A quelques jours de la conférence sur le climat COP26, le constat de l’ONU est sans appel : les engagements de réduction d’émissions de gaz à effet de serre devraient être plus de sept fois plus ambitieux pour espérer limiter le réchauffement à +1,5°C. Pourquoi sommes-nous si loin du compte ? Les décisions qui s’imposent tardent à être prises par les dirigeants des États, la procrastination est devenue une règle, tout comme la politique de l’autruche ou plus trivialement l’appât du gain à court-terme. Sommes-nous dirigés par des psychopathes ? Beaucoup commencent à le penser et notamment le psychiatre-explorateur Bertrand Piccard.

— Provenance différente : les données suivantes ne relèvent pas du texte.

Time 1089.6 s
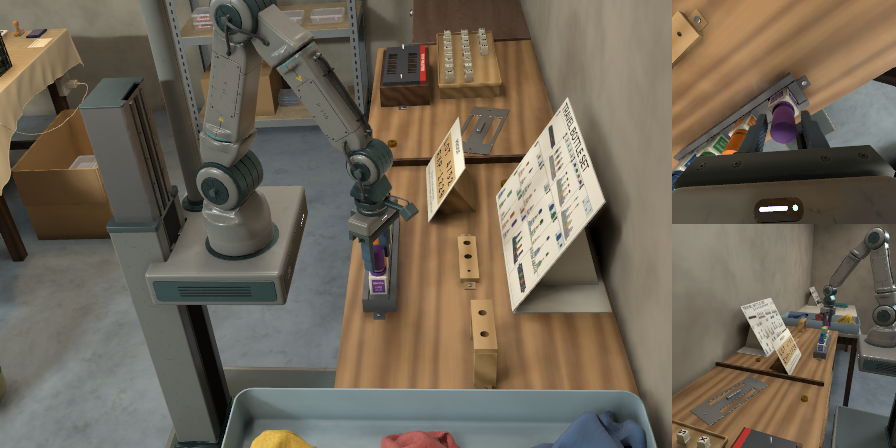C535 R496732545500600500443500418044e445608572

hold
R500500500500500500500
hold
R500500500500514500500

Malgré les nouveaux engagements de plus de 120 pays enregistrés au 30 septembre, l’écart avec ce qui serait nécessaire pour respecter l’Accord de Paris visant à limiter le réchauffement bien en deçà de +2°C, si possible à +1,5°C par rapport à l’ère pré-industrielle, « reste important », conclut le rapport rendu public mardi par le Programme des Nations unies pour l’environnement (PNUE).
Ainsi, les nouvelles promesses « réduisent les projections d’émissions pour 2030 de 7,5%, alors que (une baisse de) 30% serait nécessaire pour +2°C et 55% pour 1,5°C ». En clair, « le monde aurait besoin de sept fois plus d’ambition pour maintenir la trajectoire » vers un réchauffement limité à +1,5°C, a souligné le secrétaire général de l’ONU Antonio Guterres lors d’une conférence de presse. Et quatre fois plus pour être compatible avec +2°C.
Mais c’est loin d’être le cas : « Nous nous dirigeons toujours vers une catastrophe climatique », a-t-il insisté, remettant en cause un modèle basé sur les énergies fossiles qu’il considère comme l' »arrêt de mort » des économies et de notre planète.
Les premières « contributions déterminées au niveau national » (NDC) des quelque 200 signataires de l’Accord de Paris menaient la planète vers un réchauffement de +3 ou 4°C. Avec les nouvelles NDC déposées par 143 pays et les promesses pas encore formalisées d’économies majeures comme la Chine pour 2030, le monde se dirige désormais vers un réchauffement d’au moins +2,7°C.
En plus des NDC, qui détaillent les objectifs à court terme, 49 Etats représentant 57% des émissions mondiales se sont également officiellement engagés à la neutralité carbone pour le milieu du siècle (une majorité pour 2050, quelques-uns pour 2060 ou 2045). Ces engagements permettraient de raboter un demi-degré supplémentaire et donc d’arriver à +2,2°C, note le rapport.
« Danger imminent »
Mais les chercheurs mettent en garde contre les risques de largement dépasser ces prévisions.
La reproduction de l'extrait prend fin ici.